Hystrix剖析
在复杂的业务模型下,面向服务架构SOA在被Amazon发扬光大后逐渐被大家所接受并学习。当然一切都是为了 去耦合。关于平台与SOA的论述,一篇非常好的文章被陈皓翻译后放在了coolshell上,SteveY对Amazon和Google平台的吐槽。coolshell曾经被技术leader认为是最完美的技术blog, 品博客3000后,我也深有同感。
接上,SOA解决的是耦合的问题,但带来的是将服务内部调用切换到了服务间调用上。这种情景下,如何将服务构建的更:
- 高容错
- 高性能
- 更弹性
就是 Hystrix 解决的问题。
Hystrix wiki中的例子很有说服力,如果依赖30个外部服务,每个服务的可用性都是4个9,那么
99.99的30次方 = 99.7% ,你的服务的可用性才2个9 0.3% of 1 billion requests = 3,000,000 failures,一亿次请求中就有300万次失败。 2+ hours downtime/month even if all dependencies have excellent uptime. 每个月就会2个小时的down机时间。
解决如上问题无非从以下方面入手:
- fail fast 而不是 queueing.
- fallback 而不是 failure.
Hystrix通过线程隔离,超时、故障监控,熔断等方式实现系统的高可用。 在技术上,Hystrix使用了command模式。
源码分析
整个请求的生命周期如下:
构建command 并执行
以 queue() 为例, 调用后异步返回结果。
public Future<R> queue() {
// 获取 Observable 对象, 观察者模式
final Observable<R> o = toObservable();
// 进而转换为 queue 的 Future
final Future<R> f = o.toBlocking().toFuture();
/* special handling of error states that throw immediately */
if (f.isDone()) {
try {
f.get();
return f;
} catch (Exception e) {
RuntimeException re = decomposeException(e);
if (re instanceof HystrixBadRequestException) {
return f;
} else if (re instanceof HystrixRuntimeException) {
HystrixRuntimeException hre = (HystrixRuntimeException) re;
if (hre.getFailureType() == FailureType.COMMAND_EXCEPTION || hre.getFailureType() == FailureType.TIMEOUT) {
// we don't throw these types from queue() only from queue().get() as they are execution errors
return f;
} else {
// these are errors we throw from queue() as they as rejection type errors
throw hre;
}
} else {
throw re;
}
}
}
// 返回 Future 对象
return f;
}
而获取 Observable 对象的方式如下, 关于 Hystrix 中使用的响应式库 RxJava 可见 RxJava Github,一个详细的介绍可见:https://gank.io/post/560e15be2dca930e00da1083#toc_1
public Observable<R> toObservable() {
/* this is a stateful object so can only be used once */
if (!started.compareAndSet(false, true)) {
throw new IllegalStateException("This instance can only be executed once.
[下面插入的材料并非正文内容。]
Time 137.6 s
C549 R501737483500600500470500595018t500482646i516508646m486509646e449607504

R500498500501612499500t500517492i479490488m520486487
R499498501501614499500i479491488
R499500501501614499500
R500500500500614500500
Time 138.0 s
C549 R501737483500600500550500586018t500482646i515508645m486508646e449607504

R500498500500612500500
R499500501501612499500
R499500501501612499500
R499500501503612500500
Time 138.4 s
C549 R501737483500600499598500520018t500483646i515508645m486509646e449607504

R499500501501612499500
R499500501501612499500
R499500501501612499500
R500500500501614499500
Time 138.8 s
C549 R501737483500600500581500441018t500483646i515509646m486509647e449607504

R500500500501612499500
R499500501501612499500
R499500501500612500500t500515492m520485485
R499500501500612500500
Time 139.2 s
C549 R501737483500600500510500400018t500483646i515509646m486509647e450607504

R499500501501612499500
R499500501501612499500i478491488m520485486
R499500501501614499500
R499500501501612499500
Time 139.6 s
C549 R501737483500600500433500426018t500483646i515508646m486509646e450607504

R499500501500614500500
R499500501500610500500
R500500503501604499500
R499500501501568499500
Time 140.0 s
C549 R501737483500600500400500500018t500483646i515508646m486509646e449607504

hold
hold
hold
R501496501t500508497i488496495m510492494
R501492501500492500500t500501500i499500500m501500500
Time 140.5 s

Please instantiate a new instance.");
}
final HystrixInvokable<R> _this = this;
// 图中的 3 逻辑
// 是否配置了使用缓存,通过读取实例化 Command 时设置的 properties 来的获取
final boolean requestCacheEnabled = isRequestCachingEnabled();
// 尝试从缓存中获取结果
if (requestCacheEnabled) {
Observable<R> fromCache = requestCache.get(getCacheKey());
if (fromCache != null) {
long latency = System.currentTimeMillis() - executionResult.getStartTimestamp();
executionResult = executionResult.markUserThreadCompletion((int) latency);
executionResult = executionResult.addEvent((int) latency, HystrixEventType.RESPONSE_FROM_CACHE);
metrics.markCommandDone(executionResult, commandKey, threadPoolKey);
eventNotifier.markEvent(HystrixEventType.RESPONSE_FROM_CACHE, commandKey);
isExecutionComplete.set(true);
try {
executionHook.onCacheHit(this);
} catch (Throwable hookEx) {
logger.warn("Error calling HystrixCommandExecutionHook.onCacheHit", hookEx);
}
return new CachedObservableResponse<R>((CachedObservableOriginal<R>) fromCache, this);
}
}
// 创建被观察者, 当有订阅时执行
Observable<R> o = Observable.create(new OnSubscribe<R>() {
// 订阅发生时的执行逻辑
@Override
public void call(Subscriber<? super R> observer) {
// async record keeping
recordExecutedCommand();
// mark that we're starting execution on the ExecutionHook
// if this hook throws an exception, then a fast-fail occurs with no fallback. No state is left inconsistent
executionHook.onStart(_this);
// 图中的 4 逻辑
// 熔断器是否允许请求
if (circuitBreaker.allowRequest()) {
// 获取 Command 配置的配置的并发信号量, 默认为并发线程为10
// TryableSemaphore 内部维护了当前并发线程数和配置的最大线程数
final TryableSemaphore executionSemaphore = getExecutionSemaphore();
// 当前线程是否超过了最大线程数
if (executionSemaphore.tryAcquire()) {
try {
/* used to track userThreadExecutionTime */
executionResult = executionResult.setInvocationStartTime(System.currentTimeMillis());
//真正的执行操作, 图中的步骤 6
getRunObservableDecoratedForMetricsAndErrorHandling()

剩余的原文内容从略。